Coding wavelets the easy way

The z-transform


When we shall implement the discrete wavelet transform, we shall use FIR filters which are causal, and others which are not. A filter L is said to be causal if its impulse response h satisfies h[k] = 0 if k<0. As a consequence the output y[k] at index k of a causal filter L only involves input values x[n] for indices smaller than k, i.e. n≤k.
The convolution formula does not make very clear how to implement non causal filters. This can be more easily understood by introducing the z-transform of a signal:
Definition: the z-transform of a signal x is the formal series X(z) defined by

X(z) = ∑x[k]z^k where k spans the set on signed integers and z^k denotes the k-th power of the indeterminate z.

We see that a filter L is FIR if and only if the z-transform H of its impulse response h is , up to a multiplication with a monomial z^d, a polynomial in the indeterminate z. Note: another version uses the inverse of z in place of the indeterminate z; this has no consequence for this z-transform.
The main result is the following:
Let L an LTI filter with impulse response h, x a signal and y the output y = Lx. Define H, X and Z as, respectively, the z-transforms of h,x and y. Then

Y = H X

i.e., the z-transform maps convolution into ordinary product of formal series.
A case of particular interest is when h is causal and x has a support within the set of nonnegative integers. Then their z-transforms are polynomials, and the z-transform of the output is obtained by a product of polynomial. This is why Matlab implements the product of polynomials as a convolution of vectors.
What we shall do is use the idea on the z-transform to generalize the convolution operator to non causal filters, or signals with support partly in the set of negative integers.

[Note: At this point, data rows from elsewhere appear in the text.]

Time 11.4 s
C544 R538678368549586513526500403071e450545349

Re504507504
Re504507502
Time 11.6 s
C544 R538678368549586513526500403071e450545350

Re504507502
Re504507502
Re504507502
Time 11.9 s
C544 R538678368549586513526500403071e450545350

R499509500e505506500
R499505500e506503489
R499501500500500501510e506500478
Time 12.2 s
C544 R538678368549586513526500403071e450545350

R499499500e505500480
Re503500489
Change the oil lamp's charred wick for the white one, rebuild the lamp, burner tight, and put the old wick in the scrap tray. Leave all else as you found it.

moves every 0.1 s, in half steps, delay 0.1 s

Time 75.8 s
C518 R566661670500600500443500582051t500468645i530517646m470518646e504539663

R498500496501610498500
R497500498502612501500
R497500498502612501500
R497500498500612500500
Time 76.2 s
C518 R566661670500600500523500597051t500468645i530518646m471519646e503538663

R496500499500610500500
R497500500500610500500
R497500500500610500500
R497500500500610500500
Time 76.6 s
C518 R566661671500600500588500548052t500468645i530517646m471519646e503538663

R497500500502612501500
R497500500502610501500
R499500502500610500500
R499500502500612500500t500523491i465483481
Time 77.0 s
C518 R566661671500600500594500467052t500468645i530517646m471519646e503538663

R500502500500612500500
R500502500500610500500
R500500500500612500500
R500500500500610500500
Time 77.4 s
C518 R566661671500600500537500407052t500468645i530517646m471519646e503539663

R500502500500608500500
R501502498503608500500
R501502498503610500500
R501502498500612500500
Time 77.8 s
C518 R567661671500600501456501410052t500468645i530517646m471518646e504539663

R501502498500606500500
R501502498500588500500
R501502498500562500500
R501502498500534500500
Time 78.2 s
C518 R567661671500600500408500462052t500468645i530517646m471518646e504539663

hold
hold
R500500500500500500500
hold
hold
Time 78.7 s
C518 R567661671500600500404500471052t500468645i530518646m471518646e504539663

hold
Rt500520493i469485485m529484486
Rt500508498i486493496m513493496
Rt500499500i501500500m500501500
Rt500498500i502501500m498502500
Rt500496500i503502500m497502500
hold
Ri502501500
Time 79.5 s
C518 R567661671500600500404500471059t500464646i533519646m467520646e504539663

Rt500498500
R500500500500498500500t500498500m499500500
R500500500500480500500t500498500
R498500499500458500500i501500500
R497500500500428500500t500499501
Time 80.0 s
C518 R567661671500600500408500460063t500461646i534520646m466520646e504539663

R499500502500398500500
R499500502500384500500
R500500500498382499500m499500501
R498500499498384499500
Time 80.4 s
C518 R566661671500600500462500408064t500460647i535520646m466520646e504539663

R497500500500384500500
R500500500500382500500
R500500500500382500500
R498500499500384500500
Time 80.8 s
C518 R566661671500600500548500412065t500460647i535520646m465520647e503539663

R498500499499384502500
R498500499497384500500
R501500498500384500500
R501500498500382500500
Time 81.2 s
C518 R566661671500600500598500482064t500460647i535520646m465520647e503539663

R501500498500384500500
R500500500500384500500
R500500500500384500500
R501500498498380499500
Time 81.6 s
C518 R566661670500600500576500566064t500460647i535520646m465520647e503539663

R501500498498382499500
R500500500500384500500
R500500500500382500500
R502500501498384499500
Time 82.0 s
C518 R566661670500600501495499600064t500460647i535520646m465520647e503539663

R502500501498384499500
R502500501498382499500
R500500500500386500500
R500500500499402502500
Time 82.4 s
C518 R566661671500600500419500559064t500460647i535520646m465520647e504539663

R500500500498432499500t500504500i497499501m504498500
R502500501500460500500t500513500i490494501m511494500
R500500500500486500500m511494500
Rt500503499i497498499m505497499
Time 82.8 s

I do not see z-transforms in my wavelet textbook: why?
What you will see instead is the Fourier integral of a sampled signal or impulse response. If you want to get the Fourier integral from the z transform, assuming the sampling interval is 1, replace z by e^(-iω).
This transforms a polynomial into a trigonometric polynomial. The Fourier integral is used because it can be used for variable sampling rates, and it provides a unified framework. It provides a formula for the subsampling operator, whereas the z-transform cannot. However, for the purpose of this tutorial, the z-transform does most of the job, and it requires much less mathematical background than the Fourier integral. In particular, we do not have here to make any assumption on the way discrete time data is related to continuous time data.

Summary


The z-transform maps data into formal series, and it maps the convolution product into the product of series.